The case went cold and has remained unsolved for nearly 25 years. But this week, police said genetic genealogy and evidence on discarded Budweiser beer cans led them to a suspect. Kenneth Robert Stough Jr. was arrested for first-degree murder with a deadly weapon on Tuesday. A judge has ordered that he be held without bond, according to local Orlando station WESH.

Investigators in Florida are now working to solidify the case.

“He did not confess to the crime, but he had a hard time explaining the physical evidence,” Detective Brian Savelli said at a Thursday press conference.

Orange County Sheriff John Mina said police have worked diligently on the case; he added that in 1996, the only way to make an arrest on blood evidence was to compare it to another blood sample. Amid tech breakthroughs, the case was reopened in 2003 and a DNA profile was created from blood collected at the crime scene. It was placed into a DNA database but no matches were found, police said.

Savelli said that he started working on the case in 2019 and soon had a fresh idea. 

“I was just thinking — if somebody was stabbed 73 times, there has got to be additional DNA that was not the victim’s and potentially the suspects,” Savelli said. “I figured there’s got to be something we can do.”

Using a bloodstain collected from a freezer handle, officers with the Florida Department of Law Enforcement were able to determine that it had come from one of three brothers. From there, detectives were able to identify a person of interest and trace them back to where they were that night in 1996.

Savelli zeroed in on Stough, who had previously worked at the convenience store. But his employment did not overlap with Paquette's time there. He also lived across the street from Paquette; decades later, he still lived in central Florida.

Soon, using a GPS tracker, he followed Savelli to a gas station in Lake County. He watched Stough throw away several beer cans, collected them, and they were later swabbed for DNA. It matched the DNA left at the crime scene.

Savelli said Paquette has no surviving relatives, but several of the victim's friends were notified; they were excited and relieved about the developments in the case, he said.

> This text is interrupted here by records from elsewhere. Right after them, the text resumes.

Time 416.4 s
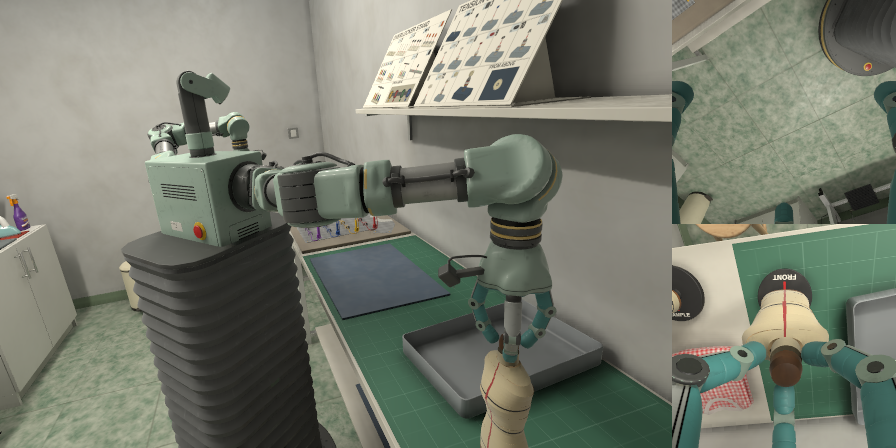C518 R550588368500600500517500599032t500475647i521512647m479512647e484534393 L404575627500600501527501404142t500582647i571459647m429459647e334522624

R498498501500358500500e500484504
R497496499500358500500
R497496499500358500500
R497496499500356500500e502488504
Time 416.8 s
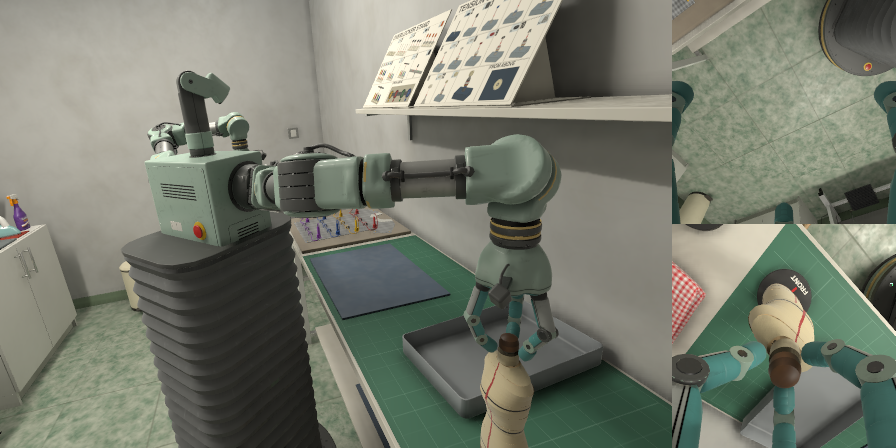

Police have said the case sends an important message to the families of victims: Even though years may go by, murder and violent crime victims are not forgotten and police, in many instances, are still working to solve the cases.

"I really give kudos to the amazing evidence techs that responded to that crime scene, that night, and had the forethought to process every single thing in the crime scene," Public safety expert and former deputy James Copenhaver told WRBW. “It’s just a good way to give closure to everybody involved – including the cops.”